Filter large lists in SharePoint Online

25 mins read

Microsoft.SharePoint.SPQueryThrottledException: The attempted operation is prohibited because it exceeds the list view threshold enforced by the administrator.

Every SharePoint dev faced this issue at least once or multiple times. It’s a well-known ‘issue/limitation’ when working with larger data sets in SharePoint lists. Some customers might be asking for that ‘contains search behaviour’ which is not supported in a SharePoint search query.

In this blog post I’m going to try and find a solution for most filtering issues / scenarios in large SharePoint lists. I’ll compare different methods to check which are limited in which cases. You will also find a few tips & tricks, for whenever you want to filter large lists, to avoid the threshold limitations.

In one of my next blog posts, we’ll also check how SharePoint is handling this limitation in its modern list UI and what will work / what will break whenever we hit the list threshold of 5000 items.

On a side note: this does not mean that my methods / tips & tricks are the best solution for you. These are just a few solutions that I thought of and used in the past to solve different large list query scenarios. If you have any suggestions or want to add some corrections to my blog, please leave them in the comments.

I will discuss 3 possible methods of filtering large lists in SharePoint Online.

Method 1 – Query all items and filter in memory

For both CSOM and REST there are options to query all items. Which is of course always an option if you are sure that there will be enough time to do this.

CSOM

By using the ‘RowLimit’ property in a CAML Query we can limit our results. This option makes use of a ‘paging’ principle which is adjusting the ListItemCollectionPosition to return the next set of 5000 items until we reach the ‘end’ of the list.

When querying a document library, make sure you use the Scope=’RecursiveAll’ attribute in the View element. This way you will query all folders, subfolders and items that are nested in your document library. This attribute has no impact on a normal list without folders.

Always make use of the ViewFields element to limit your return values. This will significantly improve query performance.

var list = ctx.Web.Lists.GetByTitle("listName");

CamlQuery camlQuery = new CamlQuery();
camlQuery.ViewXml = @"<View Scope='RecursiveAll'>
<ViewFields><FieldRef Name='ID'/><FieldRef Name='Title'/></ViewFields> 
<RowLimit>5000</RowLimit>
</View>";

List<ListItem> allListItems = new List<ListItem>();
do
{
    ListItemCollection listItemCollection = list.GetItems(camlQuery);
    ctx.Load(listItemCollection);
    ctx.ExecuteQuery();

    allListItems.AddRange(listItemCollection);

    camlQuery.ListItemCollectionPosition = listItemCollection.ListItemCollectionPosition;

} while (camlQuery.ListItemCollectionPosition != null);

//Filter your data with a standard C# linq query
var filteredItems = allListItems.Where(item => item.FieldValues["Title"].ToString().Contains("Test")).ToList(); 

REST

We can do the same with REST using the $top query parameter in our request URI. We’ll get all items first and then do the filtering in memory.
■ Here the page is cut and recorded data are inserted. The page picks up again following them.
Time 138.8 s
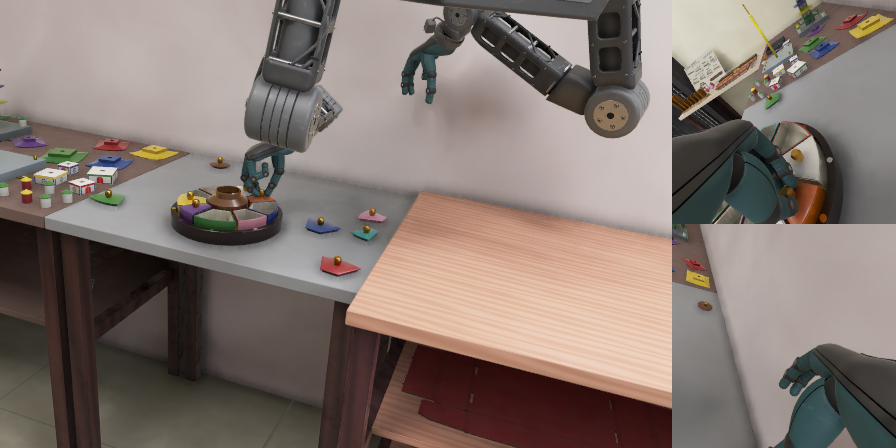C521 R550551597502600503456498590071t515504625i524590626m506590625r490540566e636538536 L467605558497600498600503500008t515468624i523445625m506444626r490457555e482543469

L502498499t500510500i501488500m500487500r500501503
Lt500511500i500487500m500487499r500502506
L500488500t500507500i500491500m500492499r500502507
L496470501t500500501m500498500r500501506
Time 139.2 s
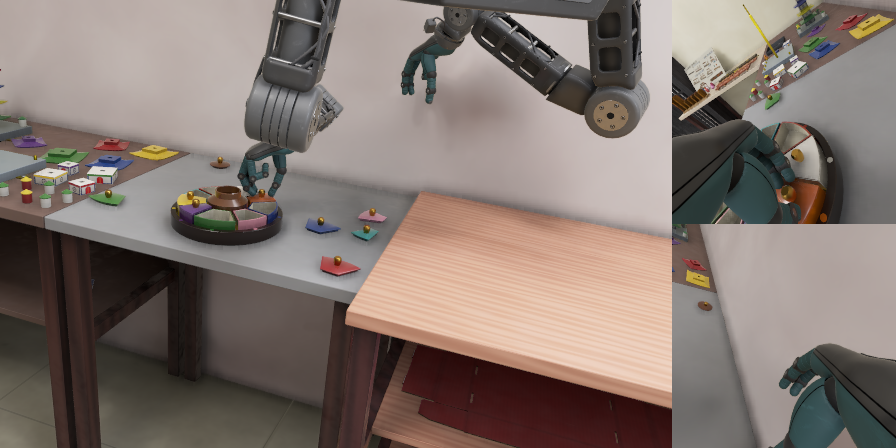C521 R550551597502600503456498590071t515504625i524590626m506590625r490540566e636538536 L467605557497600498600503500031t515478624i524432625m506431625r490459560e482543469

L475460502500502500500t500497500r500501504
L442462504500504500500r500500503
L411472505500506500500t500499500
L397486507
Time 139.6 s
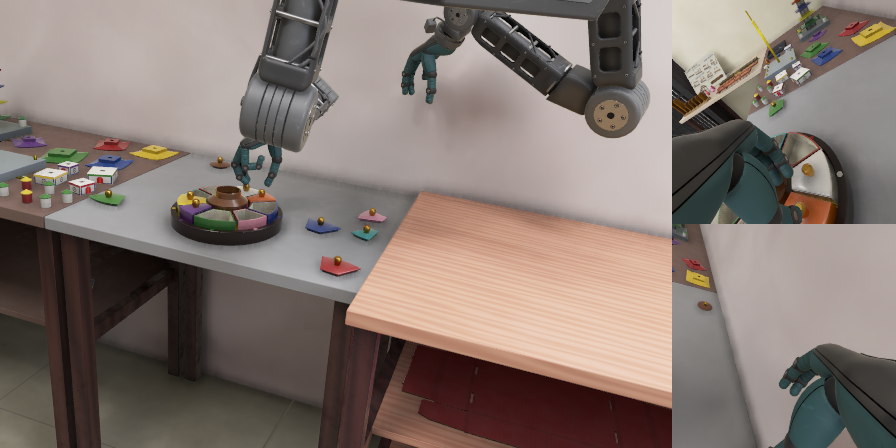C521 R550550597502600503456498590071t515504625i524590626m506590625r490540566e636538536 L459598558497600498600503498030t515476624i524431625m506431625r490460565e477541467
Once you add $top=5000&paged=true to your REST request. You’ll get the first 5000 items with a ‘link’ element that has an href attribute. This attribute contains the URL to get the next page of results.

There is a very simple way to implement this thanks to the PnPjs library. Click here to see a sample on how you could implement this option with just 1 line of code using the getAll() function.

Make sure you define your $select parameter when doing this… there is a huge performance improvement and is almost necessary for such large queries.

Looking at the browsers network inspector, we’ll see these kind of requests passing by when using the getAll() function of PnPjs.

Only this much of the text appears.